The reason for this is that the stomach empties too quickly after eating, due to the lack of a gastric porter after a part of the stomach has been removed.
The food is not portioned, but too quickly in too large quantities into the newly connected loop of the small intestine, which leads to a greatly increased influx of water into the intestine from the surrounding tissue.
This not only triggers circulatory problems, but also greatly dilutes stool, which causes diarrhea.
- This article may also be of interest to you: Medication for diarrhea
What is the best diet for people with dumping syndrome?

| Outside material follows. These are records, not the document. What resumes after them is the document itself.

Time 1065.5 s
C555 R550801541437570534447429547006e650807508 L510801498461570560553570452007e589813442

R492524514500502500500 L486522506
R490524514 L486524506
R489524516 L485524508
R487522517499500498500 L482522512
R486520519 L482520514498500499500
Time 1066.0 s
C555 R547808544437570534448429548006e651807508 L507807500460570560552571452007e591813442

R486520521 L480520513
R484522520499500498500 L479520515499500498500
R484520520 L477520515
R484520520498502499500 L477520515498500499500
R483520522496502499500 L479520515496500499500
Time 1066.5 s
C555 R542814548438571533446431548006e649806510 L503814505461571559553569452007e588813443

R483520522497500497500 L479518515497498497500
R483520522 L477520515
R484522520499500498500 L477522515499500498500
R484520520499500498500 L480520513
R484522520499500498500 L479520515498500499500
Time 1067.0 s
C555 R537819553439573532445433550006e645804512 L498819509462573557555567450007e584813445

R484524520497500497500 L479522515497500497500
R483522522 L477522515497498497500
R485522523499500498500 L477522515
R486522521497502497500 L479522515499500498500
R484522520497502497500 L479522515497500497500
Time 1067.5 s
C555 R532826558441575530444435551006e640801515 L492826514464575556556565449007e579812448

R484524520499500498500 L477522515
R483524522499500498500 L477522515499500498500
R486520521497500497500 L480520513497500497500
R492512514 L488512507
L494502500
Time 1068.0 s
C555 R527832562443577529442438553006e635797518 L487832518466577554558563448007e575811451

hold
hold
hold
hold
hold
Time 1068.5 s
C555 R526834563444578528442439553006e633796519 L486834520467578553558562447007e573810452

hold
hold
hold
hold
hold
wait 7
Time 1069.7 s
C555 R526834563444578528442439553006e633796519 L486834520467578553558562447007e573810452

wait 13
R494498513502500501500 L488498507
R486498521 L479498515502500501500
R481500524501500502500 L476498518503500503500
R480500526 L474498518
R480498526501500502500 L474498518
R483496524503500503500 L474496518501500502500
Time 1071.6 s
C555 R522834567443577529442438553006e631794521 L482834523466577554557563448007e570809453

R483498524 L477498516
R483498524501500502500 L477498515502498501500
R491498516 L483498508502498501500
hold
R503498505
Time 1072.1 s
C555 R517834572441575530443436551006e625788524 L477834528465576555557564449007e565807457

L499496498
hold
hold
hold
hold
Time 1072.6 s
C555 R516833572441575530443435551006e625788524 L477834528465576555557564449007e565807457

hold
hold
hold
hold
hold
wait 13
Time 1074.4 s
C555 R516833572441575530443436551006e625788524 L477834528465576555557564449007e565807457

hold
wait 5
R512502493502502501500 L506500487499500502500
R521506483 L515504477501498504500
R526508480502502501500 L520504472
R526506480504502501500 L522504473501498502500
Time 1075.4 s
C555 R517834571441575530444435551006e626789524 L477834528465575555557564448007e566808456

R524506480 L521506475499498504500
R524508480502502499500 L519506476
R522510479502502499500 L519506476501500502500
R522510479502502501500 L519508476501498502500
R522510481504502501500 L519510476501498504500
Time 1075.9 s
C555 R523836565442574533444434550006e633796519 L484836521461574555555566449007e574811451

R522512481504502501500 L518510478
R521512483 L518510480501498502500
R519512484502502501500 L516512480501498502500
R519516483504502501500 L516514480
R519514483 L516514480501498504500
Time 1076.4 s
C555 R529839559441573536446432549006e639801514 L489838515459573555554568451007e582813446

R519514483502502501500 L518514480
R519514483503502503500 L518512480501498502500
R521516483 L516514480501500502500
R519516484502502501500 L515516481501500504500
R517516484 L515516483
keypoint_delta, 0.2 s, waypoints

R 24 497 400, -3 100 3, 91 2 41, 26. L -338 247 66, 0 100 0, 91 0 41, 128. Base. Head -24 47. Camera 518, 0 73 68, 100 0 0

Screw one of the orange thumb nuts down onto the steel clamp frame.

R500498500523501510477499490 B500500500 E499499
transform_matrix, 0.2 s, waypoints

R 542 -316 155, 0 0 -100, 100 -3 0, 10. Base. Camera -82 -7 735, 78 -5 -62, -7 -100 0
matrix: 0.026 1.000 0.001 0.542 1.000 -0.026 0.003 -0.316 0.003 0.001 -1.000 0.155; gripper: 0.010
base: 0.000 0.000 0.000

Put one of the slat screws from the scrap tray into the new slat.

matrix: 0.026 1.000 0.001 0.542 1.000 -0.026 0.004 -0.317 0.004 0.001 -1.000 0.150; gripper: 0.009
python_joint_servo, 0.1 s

In the case of dumping syndrome, it can help if care is taken to ensure that low-carbohydrate meals are used when eating.
If carbohydrates are consumed, they should rather be complex carbohydrates (e.g. high-fiber whole grain products; rather avoid sugary foods and drinks).
It is also important that you eat slowly and preferably in several small portions and meals throughout the day. This is the best way to enable a more portioned intake of food in the intestine and to avoid eating bread if there is no gastric porter function.
Eating food while lying down can also be helpful.
Heavily salted meals are also rather unfavorable, as they also promote the influx of water into the intestines during digestion and thus the symptoms of diarrhea.
The same applies to increased fluid intake with meals - less fluid should be consumed with meals.
Sufficient fluid intake for the day should rather be done independently of meals.
- Also read our detailed article on this topic: Post-gastric bypass nutrition
What can you do about dumping syndrome?
If a dumping syndrome occurs after gastric surgery, general measures can initially help.
Slow, conscious eating is primarily recommended, although it can also help to eat several small meals throughout the day.
However, eating large meals quickly should be avoided at all costs.
The symptoms can also be reduced if less fluid is consumed immediately when eating. However, care should be taken to ensure sufficient fluid intake throughout the day.
If these general rules of conduct do not help enough, drug therapy can be tried. So-called anticholinergics, sedatives and beta blockers are mainly used here.
In serious cases, if the intake of medication does not provide a remedy, a conversion operation into a Billroth II situation can be carried out if a Billroth I operation is present. However, this is rarely necessary.
If a dumping syndrome occurs, this is usually well controlled by the rules of conduct already described here.
Medicinal or even surgical measures are rarely necessary.
It is not uncommon for the symptoms to regress spontaneously in the course of time after gastric surgery, so that a life without dumping syndrome is possible again after a part of the stomach has been removed.